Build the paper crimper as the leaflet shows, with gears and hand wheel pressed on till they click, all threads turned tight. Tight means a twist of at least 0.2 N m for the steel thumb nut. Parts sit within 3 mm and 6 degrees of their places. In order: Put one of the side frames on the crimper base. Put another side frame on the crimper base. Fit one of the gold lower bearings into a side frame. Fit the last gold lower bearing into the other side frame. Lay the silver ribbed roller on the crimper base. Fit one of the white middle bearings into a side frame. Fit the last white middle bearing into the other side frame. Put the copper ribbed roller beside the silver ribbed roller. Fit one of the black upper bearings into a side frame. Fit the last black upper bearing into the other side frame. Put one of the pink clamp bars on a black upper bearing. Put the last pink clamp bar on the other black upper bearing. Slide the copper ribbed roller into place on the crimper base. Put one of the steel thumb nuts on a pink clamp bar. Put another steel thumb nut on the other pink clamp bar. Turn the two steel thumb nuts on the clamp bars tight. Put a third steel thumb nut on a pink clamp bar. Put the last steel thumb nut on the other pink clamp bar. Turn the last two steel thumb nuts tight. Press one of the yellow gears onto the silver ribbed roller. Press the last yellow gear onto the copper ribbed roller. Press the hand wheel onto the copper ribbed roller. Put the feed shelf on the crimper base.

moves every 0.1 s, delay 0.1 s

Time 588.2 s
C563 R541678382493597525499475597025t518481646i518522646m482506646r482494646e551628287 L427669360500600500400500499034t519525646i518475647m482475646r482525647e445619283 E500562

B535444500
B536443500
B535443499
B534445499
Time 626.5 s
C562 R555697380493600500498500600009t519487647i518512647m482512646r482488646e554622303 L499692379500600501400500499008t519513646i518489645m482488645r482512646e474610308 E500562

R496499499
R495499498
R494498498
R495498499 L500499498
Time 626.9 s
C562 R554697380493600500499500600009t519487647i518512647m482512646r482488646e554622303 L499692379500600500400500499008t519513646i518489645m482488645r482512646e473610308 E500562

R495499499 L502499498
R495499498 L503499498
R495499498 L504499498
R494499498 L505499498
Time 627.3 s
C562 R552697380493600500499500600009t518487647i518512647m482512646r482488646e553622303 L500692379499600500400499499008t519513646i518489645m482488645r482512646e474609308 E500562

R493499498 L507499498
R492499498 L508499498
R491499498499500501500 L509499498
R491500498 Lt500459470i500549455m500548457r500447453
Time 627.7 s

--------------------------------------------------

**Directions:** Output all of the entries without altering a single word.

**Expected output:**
Build the paper crimper as the leaflet shows, with gears and hand wheel pressed on till they click, all threads turned tight. Tight means a twist of at least 0.2 N m for the steel thumb nut. Parts sit within 3 mm and 6 degrees of their places. In order: Put one of the side frames on the crimper base. Put another side frame on the crimper base. Fit one of the gold lower bearings into a side frame. Fit the last gold lower bearing into the other side frame. Lay the silver ribbed roller on the crimper base. Fit one of the white middle bearings into a side frame. Fit the last white middle bearing into the other side frame. Put the copper ribbed roller beside the silver ribbed roller. Fit one of the black upper bearings into a side frame. Fit the last black upper bearing into the other side frame. Put one of the pink clamp bars on a black upper bearing. Put the last pink clamp bar on the other black upper bearing. Slide the copper ribbed roller into place on the crimper base. Put one of the steel thumb nuts on a pink clamp bar. Put another steel thumb nut on the other pink clamp bar. Turn the two steel thumb nuts on the clamp bars tight. Put a third steel thumb nut on a pink clamp bar. Put the last steel thumb nut on the other pink clamp bar. Turn the last two steel thumb nuts tight. Press one of the yellow gears onto the silver ribbed roller. Press the last yellow gear onto the copper ribbed roller. Press the hand wheel onto the copper ribbed roller. Put the feed shelf on the crimper base.

moves every 0.1 s, delay 0.1 s

Time 588.2 s
C563 R541678382493597525499475597025t518481646i518522646m482506646r482494646e551628287 L427669360500600500400500499034t519525646i518475647m482475646r482525647e445619283 E500562

B535444500
B536443500
B535443499
B534445499
Time 626.5 s
C562 R555697380493600500498500600009t519487647i518512647m482512646r482488646e554622303 L499692379500600501400500499008t519513646i518489645m482488645r482512646e474610308 E500562

R496499499
R495499498
R494498498
R495498499 L500499498
Time 626.9 s
C562 R554697380493600500499500600009t519487647i518512647m482512646r482488646e554622303 L499692379500600500400500499008t519513646i518489645m482488645r482512646e473610308 E500562

R495499499 L502499498
R495499498 L503499498
R495499498 L504499498
R494499498 L505499498
Time 627.3 s
C562 R552697380493600500499500600009t518487647i518512647m482512646r482488646e553622303 L500692379499600500400499499008t519513646i518489645m482488645r482512646e474609308 E500562

R493499498 L507499498
R492499498 L508499498
R491499498499500501500 L509499498
R491500498 Lt500459470i500549455m500548457r500447453
Time 627.7 s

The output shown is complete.